Alors que la Juventus a été légalement acquittée, Luciano Moggi est lui, malgré ses nombreux appels, toujours banni de toute activité footballistique, tandis que, aujourd’hui encore, des personnages comme Claudio Lotito – président de la Lazio depuis 2004, copropriétaire de la Salernitana depuis 2011 ainsi que membre du conseil fédéral de la Lega Nazionale Professionisti Serie A – officiellement impliqué dans le scandale, se trouve encore au sommet de la pyramide du football italien. L’histoire de tous les procès et appels concernant l’affaire mériterait un long article les concernant tant ils sont nombreux et riches, encore aujourd’hui. En 2015, Andrea Agnelli, président de la Juventus, déclarait : « Nos avocats travaillent pour faire remonter la vérité à la surface, la Juventus ne demande pas le retour du Scudetto du Calciopoli. Ils demandent seulement qu’il soit retiré de l’Inter, qui ne le méritent pas » (Marchese D, 2019) mais rien ne change alors que Franco Carraro, président de la FIGC de l’époque, déclare lui-même : « L’attribution du Scudetto à l’Inter fut une erreur » (2020).
Au cœur de ce tourment médiatique, et comme en 1982, la Squadra vaincra lors du Mondial 2006 en Allemagne. Autre point commun avec 1982 : nombre de politiciens, journalistes et spectateurs en arriveront à tifare contre l’équipe nationale – jusqu’à la finale, évidemment. Cependant, cette quatrième étoile n’aura pour effet qu’un apaisement passager du marasme politique et médiatique entourant le football italien. Cette affaire aura de nombreuses conséquences sportives pour les clubs et sociétés sous enquêtes, particulièrement la première relégation de la Juventus en Serie B ainsi que les pénalisations pour diverses équipes de Serie A et l’excusions d’arbitres et dirigeants.
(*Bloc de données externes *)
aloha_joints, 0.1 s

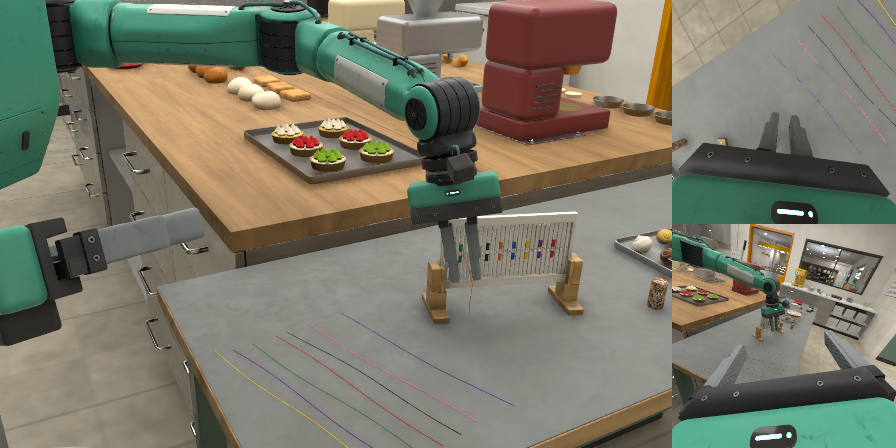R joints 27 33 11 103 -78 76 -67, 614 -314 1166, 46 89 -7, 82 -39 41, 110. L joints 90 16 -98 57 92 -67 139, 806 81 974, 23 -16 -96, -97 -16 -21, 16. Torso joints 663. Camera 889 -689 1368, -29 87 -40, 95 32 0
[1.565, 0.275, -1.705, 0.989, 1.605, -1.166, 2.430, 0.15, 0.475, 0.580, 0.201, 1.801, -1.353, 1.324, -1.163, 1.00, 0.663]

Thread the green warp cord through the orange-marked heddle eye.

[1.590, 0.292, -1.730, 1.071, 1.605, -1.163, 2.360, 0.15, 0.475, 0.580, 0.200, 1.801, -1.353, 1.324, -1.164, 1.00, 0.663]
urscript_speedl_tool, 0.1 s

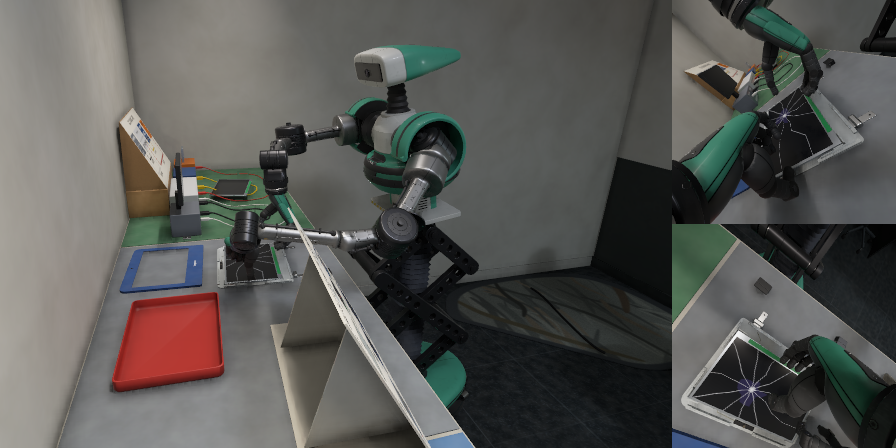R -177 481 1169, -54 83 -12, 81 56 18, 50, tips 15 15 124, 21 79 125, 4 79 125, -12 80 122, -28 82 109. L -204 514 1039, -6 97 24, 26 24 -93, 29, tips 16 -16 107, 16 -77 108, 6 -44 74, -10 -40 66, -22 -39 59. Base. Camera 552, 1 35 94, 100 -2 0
C’est probablement le scandale du Calciopoli qui causera la chute progressive du grand championnat italien, championnat dominant l’Europe à l’époque, ainsi que la mauvaise image rattachée à certain de ces clubs.
Sources :
- Pauluzzi Valentin, « Pourquoi la Juventus considère avoir gagné 33 titres et non 31 ». Eurosport, 2015.
- Marchese Domenico, « Calciopolo, la Juventus presenta l’ennesimo ricorso per lo Scudetto 2006 ». La Repubblica, 2019.
- Mancini Stefano, « Quando il calcio finì in carcere », La Stampa, 2000.
- Notarianni Roberto, « 23 mars 1980 : onze joueurs arrêtés », France Football, 2015.
- Brera Gianni, « 23 marzo 1980 : il giorno che il pallone andò in galera… », Storie di Calcio, 2015.
- Lucarelli Cristiano, « Lo scandalo italiano di Calciopoli », cristianolucarelli.it, 2020.